Osinbajo, Babalola, Akpata urge review of legal education curriculum

Law
  • Say lack of inter-disciplinary modules affecting lawyers

The Vice President, Prof. Yemi Osinbajo (SAN); founder of Afe Babalola University (ABUAD), Ado-Ekiti, Chief Afe Babalola (SAN) and President of Nigerian Bar Association (NBA), Mr. Olumide Akpata, have identified obsolete curriculum as one of the biggest challenges confronting the country’s legal education.

The Guardian reports that they stressed the need for holistic overhaul of the curriculum to reflect the contemporary realities, saying the existing one had not kept pace with global development and societal needs.

They said that knowledge of legal principles and theory alone does not make good lawyers. They made the call in Ado-Ekiti, the state capital yesterday, at the 2022 Legal Education Summit organised by the NBA in collaboration with Afe Babalola University.

Osinbajo lamented that the Nigerian Law Schools were still producing lawyers that could not measure up to contemporary benchmark and global best practices in the legal profession, adding that a well-articulated review of the obsolete curriculum would ensure a critical role in ensuring that law graduates acquire qualitative legal education and compete favourably with their contemporaries.

The Vice President, who spoke through virtual broadcast, emphasised the need for law graduates to be subjected to intense practical training and also be exposed to the mastery of intricacies of the legal profession.

Babalola, who advocated a Central Law School, faulted the recent creation of six new schools, saying that the proliferation of the training grounds would not solve the problem of access to legal education.

He noted that the best way to address the problem of access to quality legal education was to establish centralised law school with modern facilities and seasoned faculty members of international repute.

In his submission, Akpata urged need for review of the curriculum, saying experience with fresh law graduates had shown that they lack the requisite knowledge to fit into today’s law practice.

He lamented that the curriculum being used in the universities and the Nigerian Law School had hardly changed over the years, saying that there is urgent need to review the present curriculum to meet the global developmental challenge.

Also The Punch reports that in his speech, the NBA President urged the National Assembly not to see legal education as constituency projects, which the proliferation of law school campuses connoted.

He said legal education was too important to be reduced to constituency projects, querying, “How do you set up law school campuses when you cannot finance them?”

Akpata said the summit was conceptualised to intervene in legal education and fashion out policies that could inject sound legal education in the country.

Speaking on the establishment of six new law school campuses, he stated, “The National Assembly should bear in mind that the existing campuses are grossly underfunded and that it would be wrong to establish more under this context.”
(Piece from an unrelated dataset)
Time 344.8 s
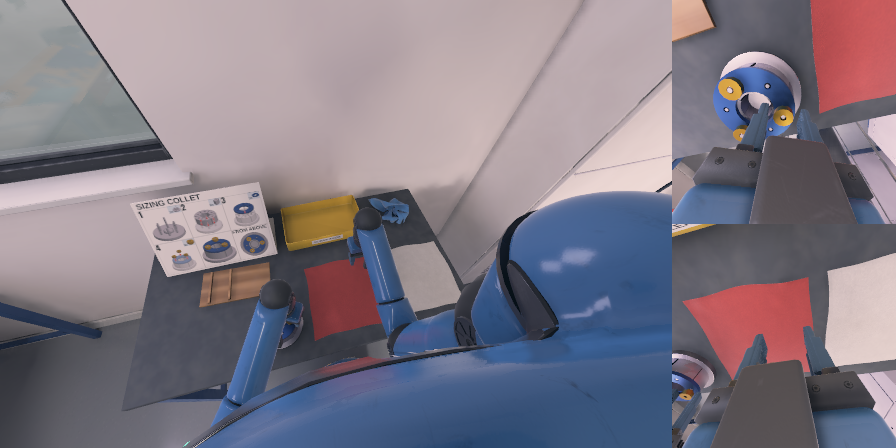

The NBA president also appealed to the Federal Government to reach an agreement with the Academic Staff Union of Universities so that lecturers could return to work and save the country’s ivory towers from total collapse.

Akpata stated, “Our government should stop paying lip service to the issue. The government needs to get serious about how it wants to run education in Nigeria right from budgetary allocation.

“Education at all levels must get the seriousness it deserves. Let the government fulfil its own side of the pact. Government should quickly do what is necessary to open our schools for normal activities. Strike and school closure have recurred over and over again.

“With time, the brand ‘Nigerian trained’ may become an albatross, because employers will start asking how you were trained. So, it is important for the government to resolve the issue if they think the education of the Nigerian children is still important.

“We are going to be looking at our curriculum. We will also look at technology. We are also looking at our teaching methodology, quality assurance and the issue of the decentralisation of the Nigerian Law School.”

The Chairman, 2022 Planning Summit and ABUAD Deputy Vice-Chancellor, Prof Damilola Olawuyi, stated that the summit was geared to reset the system, since policy makers in Nigeria had come to the realisation that the legal education system had declined geometrically.

Olawuyi said discussants at the event, which would be declared open by Vice-President Yemi Osinbajo, included the Attorney-General of the Federation and Minister of Justice, Abubakar Malami; Minister of Education, Malam Adamu Adamu; Executive Secretary, National Universities Commission, Prof Abubakar Rasheed; and ABUAD founder, Aare Afe Babalola.